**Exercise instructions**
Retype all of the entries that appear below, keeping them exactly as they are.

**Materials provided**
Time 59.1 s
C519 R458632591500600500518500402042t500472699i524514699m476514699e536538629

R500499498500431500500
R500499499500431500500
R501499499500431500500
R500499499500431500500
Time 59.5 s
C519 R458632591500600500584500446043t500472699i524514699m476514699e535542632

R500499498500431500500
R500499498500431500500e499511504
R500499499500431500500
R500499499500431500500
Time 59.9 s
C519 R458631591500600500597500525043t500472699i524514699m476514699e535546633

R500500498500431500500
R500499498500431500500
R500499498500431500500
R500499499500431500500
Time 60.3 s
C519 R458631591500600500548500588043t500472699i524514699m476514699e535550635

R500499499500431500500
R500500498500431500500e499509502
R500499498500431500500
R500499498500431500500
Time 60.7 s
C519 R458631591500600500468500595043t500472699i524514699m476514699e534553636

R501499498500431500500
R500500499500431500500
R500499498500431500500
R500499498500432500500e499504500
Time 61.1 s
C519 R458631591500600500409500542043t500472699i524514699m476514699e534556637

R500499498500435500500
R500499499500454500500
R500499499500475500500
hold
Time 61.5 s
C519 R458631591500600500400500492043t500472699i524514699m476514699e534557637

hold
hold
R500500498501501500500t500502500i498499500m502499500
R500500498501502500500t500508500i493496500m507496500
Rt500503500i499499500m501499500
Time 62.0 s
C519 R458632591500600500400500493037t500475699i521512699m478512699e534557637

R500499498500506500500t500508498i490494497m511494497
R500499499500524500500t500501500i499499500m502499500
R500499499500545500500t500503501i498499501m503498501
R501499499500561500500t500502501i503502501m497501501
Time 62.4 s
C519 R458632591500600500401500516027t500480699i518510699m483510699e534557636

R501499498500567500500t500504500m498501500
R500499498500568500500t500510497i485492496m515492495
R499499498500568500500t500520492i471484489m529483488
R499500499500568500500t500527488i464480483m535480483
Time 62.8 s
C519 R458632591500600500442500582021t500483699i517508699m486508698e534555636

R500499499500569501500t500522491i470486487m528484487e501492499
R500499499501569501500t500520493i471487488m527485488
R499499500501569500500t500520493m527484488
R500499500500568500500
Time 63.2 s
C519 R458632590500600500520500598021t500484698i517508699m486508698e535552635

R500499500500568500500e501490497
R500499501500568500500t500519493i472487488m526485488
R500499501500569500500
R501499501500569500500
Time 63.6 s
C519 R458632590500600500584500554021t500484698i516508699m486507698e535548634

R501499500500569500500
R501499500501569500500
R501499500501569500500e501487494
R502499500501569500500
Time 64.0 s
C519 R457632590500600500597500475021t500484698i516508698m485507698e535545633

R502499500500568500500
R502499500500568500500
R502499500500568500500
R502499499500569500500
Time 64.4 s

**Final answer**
Time 59.1 s
C519 R458632591500600500518500402042t500472699i524514699m476514699e536538629

R500499498500431500500
R500499499500431500500
R501499499500431500500
R500499499500431500500
Time 59.5 s
C519 R458632591500600500584500446043t500472699i524514699m476514699e535542632

R500499498500431500500
R500499498500431500500e499511504
R500499499500431500500
R500499499500431500500
Time 59.9 s
C519 R458631591500600500597500525043t500472699i524514699m476514699e535546633

R500500498500431500500
R500499498500431500500
R500499498500431500500
R500499499500431500500
Time 60.3 s
C519 R458631591500600500548500588043t500472699i524514699m476514699e535550635

R500499499500431500500
R500500498500431500500e499509502
R500499498500431500500
R500499498500431500500
Time 60.7 s
C519 R458631591500600500468500595043t500472699i524514699m476514699e534553636

R501499498500431500500
R500500499500431500500
R500499498500431500500
R500499498500432500500e499504500
Time 61.1 s
C519 R458631591500600500409500542043t500472699i524514699m476514699e534556637

R500499498500435500500
R500499499500454500500
R500499499500475500500
hold
Time 61.5 s
C519 R458631591500600500400500492043t500472699i524514699m476514699e534557637

hold
hold
R500500498501501500500t500502500i498499500m502499500
R500500498501502500500t500508500i493496500m507496500
Rt500503500i499499500m501499500
Time 62.0 s
C519 R458632591500600500400500493037t500475699i521512699m478512699e534557637

R500499498500506500500t500508498i490494497m511494497
R500499499500524500500t500501500i499499500m502499500
R500499499500545500500t500503501i498499501m503498501
R501499499500561500500t500502501i503502501m497501501
Time 62.4 s
C519 R458632591500600500401500516027t500480699i518510699m483510699e534557636

R501499498500567500500t500504500m498501500
R500499498500568500500t500510497i485492496m515492495
R499499498500568500500t500520492i471484489m529483488
R499500499500568500500t500527488i464480483m535480483
Time 62.8 s
C519 R458632591500600500442500582021t500483699i517508699m486508698e534555636

R500499499500569501500t500522491i470486487m528484487e501492499
R500499499501569501500t500520493i471487488m527485488
R499499500501569500500t500520493m527484488
R500499500500568500500
Time 63.2 s
C519 R458632590500600500520500598021t500484698i517508699m486508698e535552635

R500499500500568500500e501490497
R500499501500568500500t500519493i472487488m526485488
R500499501500569500500
R501499501500569500500
Time 63.6 s
C519 R458632590500600500584500554021t500484698i516508699m486507698e535548634

R501499500500569500500
R501499500501569500500
R501499500501569500500e501487494
R502499500501569500500
Time 64.0 s
C519 R457632590500600500597500475021t500484698i516508698m485507698e535545633

R502499500500568500500
R502499500500568500500
R502499500500568500500
R502499499500569500500
Time 64.4 s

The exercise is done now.